COL1 antibodies are being integrated into cutting-edge single-cell and spatial analysis techniques:

Integration with single-cell technologies:

  • Antibodies conjugated to oligonucleotide barcodes for CITE-seq (Cellular Indexing of Transcriptomes and Epitopes by Sequencing)

  • Single-cell proteomics with antibody-based detection

  • Correlation of collagen production with cell-type specific markers at single-cell resolution

Spatial transcriptomics applications:

  • Combining in situ hybridization for COL1A1/COL1A2 mRNA with immunofluorescence for protein

  • Mapping spatial relationships between collagen-producing cells and assembled collagen fibers

  • Integrating with multiplex imaging to correlate collagen distribution with other ECM components and cellular markers

Analytical considerations:

  • Validate antibody specificity in multiplexed systems

  • Optimize signal-to-noise ratio for detection in complex samples

  • Develop computational approaches to correlate protein and transcript data

These emerging approaches provide unprecedented resolution of collagen dynamics in complex tissues, enabling new insights into ECM organization and cell-matrix interactions.

What are the latest developments in using COL1 antibodies for therapeutic applications in fibrosis and cancer?

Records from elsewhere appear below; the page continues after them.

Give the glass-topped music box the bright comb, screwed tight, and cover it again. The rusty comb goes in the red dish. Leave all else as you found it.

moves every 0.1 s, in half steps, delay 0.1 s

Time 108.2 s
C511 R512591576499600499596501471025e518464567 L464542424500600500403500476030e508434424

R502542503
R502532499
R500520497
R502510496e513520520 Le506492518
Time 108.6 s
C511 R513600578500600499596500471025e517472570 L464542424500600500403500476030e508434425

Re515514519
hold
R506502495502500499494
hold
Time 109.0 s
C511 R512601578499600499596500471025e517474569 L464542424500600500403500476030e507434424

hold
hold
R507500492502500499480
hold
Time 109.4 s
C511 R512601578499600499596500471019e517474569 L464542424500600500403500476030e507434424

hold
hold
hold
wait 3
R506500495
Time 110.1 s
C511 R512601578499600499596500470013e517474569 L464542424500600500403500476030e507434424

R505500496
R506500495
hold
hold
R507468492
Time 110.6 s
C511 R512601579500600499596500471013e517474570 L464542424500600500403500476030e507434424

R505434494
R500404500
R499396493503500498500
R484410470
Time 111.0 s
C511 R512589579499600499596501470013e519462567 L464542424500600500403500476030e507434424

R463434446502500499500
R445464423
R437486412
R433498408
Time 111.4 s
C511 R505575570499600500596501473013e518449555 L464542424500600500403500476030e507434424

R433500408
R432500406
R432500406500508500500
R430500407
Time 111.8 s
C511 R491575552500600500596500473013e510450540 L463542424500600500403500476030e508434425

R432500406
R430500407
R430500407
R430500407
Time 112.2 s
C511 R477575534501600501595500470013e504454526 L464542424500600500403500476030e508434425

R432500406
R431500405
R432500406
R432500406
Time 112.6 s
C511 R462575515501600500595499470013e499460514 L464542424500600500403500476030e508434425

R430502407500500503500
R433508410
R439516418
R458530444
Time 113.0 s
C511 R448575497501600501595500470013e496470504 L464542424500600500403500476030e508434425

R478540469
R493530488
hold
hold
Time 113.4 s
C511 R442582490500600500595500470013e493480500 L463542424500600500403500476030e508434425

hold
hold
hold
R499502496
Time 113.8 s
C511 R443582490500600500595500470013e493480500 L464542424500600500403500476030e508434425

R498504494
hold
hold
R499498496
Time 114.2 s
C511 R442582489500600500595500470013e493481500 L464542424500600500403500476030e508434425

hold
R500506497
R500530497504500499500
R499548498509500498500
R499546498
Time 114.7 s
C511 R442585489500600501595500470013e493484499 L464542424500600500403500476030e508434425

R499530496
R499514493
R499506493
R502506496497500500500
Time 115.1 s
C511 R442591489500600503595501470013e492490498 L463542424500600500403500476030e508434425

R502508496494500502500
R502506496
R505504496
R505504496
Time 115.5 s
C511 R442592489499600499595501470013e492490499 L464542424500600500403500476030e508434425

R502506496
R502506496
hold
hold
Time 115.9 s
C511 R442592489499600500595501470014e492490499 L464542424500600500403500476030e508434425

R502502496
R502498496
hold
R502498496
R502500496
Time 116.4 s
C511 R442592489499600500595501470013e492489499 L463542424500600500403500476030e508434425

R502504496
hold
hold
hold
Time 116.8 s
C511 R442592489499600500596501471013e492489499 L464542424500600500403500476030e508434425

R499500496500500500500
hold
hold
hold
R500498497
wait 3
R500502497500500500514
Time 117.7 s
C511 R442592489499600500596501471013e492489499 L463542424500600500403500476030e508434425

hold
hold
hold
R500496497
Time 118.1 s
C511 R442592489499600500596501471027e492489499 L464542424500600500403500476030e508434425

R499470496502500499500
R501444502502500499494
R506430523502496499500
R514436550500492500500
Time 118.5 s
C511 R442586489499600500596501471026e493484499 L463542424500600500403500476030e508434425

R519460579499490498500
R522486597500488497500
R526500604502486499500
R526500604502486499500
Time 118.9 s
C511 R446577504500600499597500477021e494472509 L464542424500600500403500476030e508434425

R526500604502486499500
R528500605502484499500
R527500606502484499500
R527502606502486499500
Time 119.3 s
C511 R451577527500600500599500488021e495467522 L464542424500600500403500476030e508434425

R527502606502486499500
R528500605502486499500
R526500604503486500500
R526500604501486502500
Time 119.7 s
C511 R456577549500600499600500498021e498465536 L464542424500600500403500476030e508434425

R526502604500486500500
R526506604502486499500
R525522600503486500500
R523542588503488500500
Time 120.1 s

Recent advances in therapeutic applications of COL1 antibodies include:

Targeted drug delivery:

  • COL1 antibodies conjugated to nanoparticles for targeting fibrotic or tumor tissues

  • Antibody-drug conjugates targeting abundant collagen in the tumor microenvironment

  • Bi-specific antibodies linking collagen-binding to immune cell recruitment

Immunotherapeutic approaches:

  • Mimotope vaccination strategies based on COL1 epitopes show promise in tumor models

  • Mimotope-induced antibodies can mediate ADCC and CDC against tumor cells

  • Active immunization with mimotopes suppressed tumor growth in preclinical models

Fibrosis intervention:

  • Antibodies targeting pro-fibrotic epitopes of collagen I

  • Combined approaches targeting both collagen production and cross-linking

  • Monitoring strategies using labeled antibodies for non-invasive imaging of fibrosis progression

Translational challenges:

  • Optimizing antibody delivery to target tissues

  • Minimizing off-target effects in tissues with normal collagen expression

  • Developing biomarkers to monitor therapeutic efficacy

These approaches represent promising directions for translating COL1 antibody research into clinical applications for diseases characterized by abnormal collagen deposition.